W dobie internetu oraz telefonów komórkowych z aparatami i kamerami już nic nie można ukryć. Szczególnie, gdy chodzi o coś tak dużego, jak samochód.
Volkswagen planował zaprezentowanie modelu Routan w trakcie Chicago Auto Show, jednak interneuci już teraz wiedzą, jak wygląda najnowszy van z Wolfsburga, bowiem zdjęcia auta wyciekły tuż przed premierą.
Charakterystyczna atrapa oraz kształt przednich świateł pozwala bez trudu rozpoznać jaka firma wyprodukowała Routana.
Do napędu masywnego pojazdu posłuży sześciocylindrowy silnik o pojemności 3,8 litra. Maszynownia zapewni w graniach 200 KM oraz moment obrotowy na poziomie 310 Nm. Alternatywą będzie czterolitrowa jednostka napędowa, która może wytworzyć 250 KM i 351 Nm. Przeniesieniem napędu w obu wariantach zajmie się automatyczna skrzynia z sześcioma przełożeniami.
Wyposażenie skonfigurowano tak, by pasażerowie nie czuli znużenia nawet najdłuższą podróżą.
Zasiadający w drugim i trzecim rzędzie siedzeń mogą delektować się filmami wyświetlanymi na dwóch, 9-calowych ekranach, korzystając przy okazji z bezprzewodowych słuchawek oraz używając pilota do sterowania pokładowym centrum rozrywki. Na liście wyposażenia jest też nawigacja z dotykowym panelem, a nawet 13 uchwytów na kubki! Nie mogło również zabraknąć ABS-u, ESP, kontroli trakcji i kompletu airbagów.

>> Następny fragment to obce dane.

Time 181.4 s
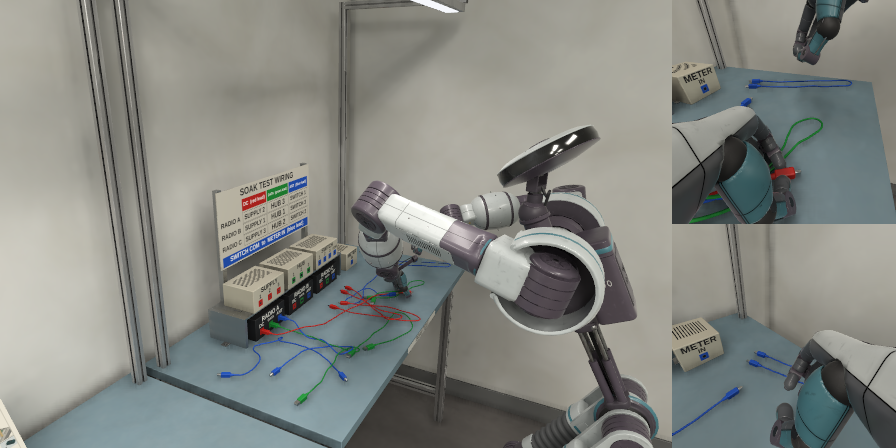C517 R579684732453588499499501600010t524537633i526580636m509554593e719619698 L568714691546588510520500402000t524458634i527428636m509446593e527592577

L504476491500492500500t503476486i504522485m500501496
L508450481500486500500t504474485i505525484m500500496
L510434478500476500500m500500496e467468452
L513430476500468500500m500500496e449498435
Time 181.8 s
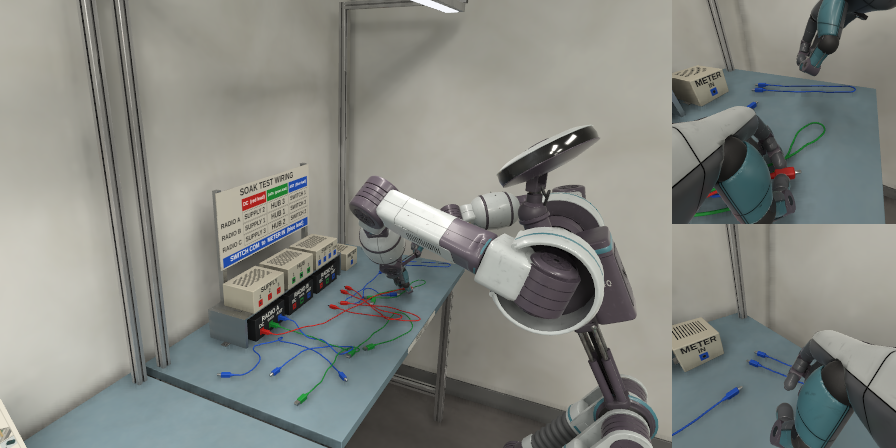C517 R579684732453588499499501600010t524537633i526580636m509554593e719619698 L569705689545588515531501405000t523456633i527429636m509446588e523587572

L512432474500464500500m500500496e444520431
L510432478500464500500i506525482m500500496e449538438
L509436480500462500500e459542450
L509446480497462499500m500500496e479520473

Zajmowanie miejsca w kabinie ułatwią odsuwane drzwi po obu stronach karoserii, które są wspomagane przez elektryczne siłowniki. Kabina – tradycyjnie dla Volkswagena – zostanie wykończona materiałami wysokiej próby.
Za Oceanem Routan będzie kosztował około 25 000 euro, a sprzedaż ruszy jeszcze w tym roku.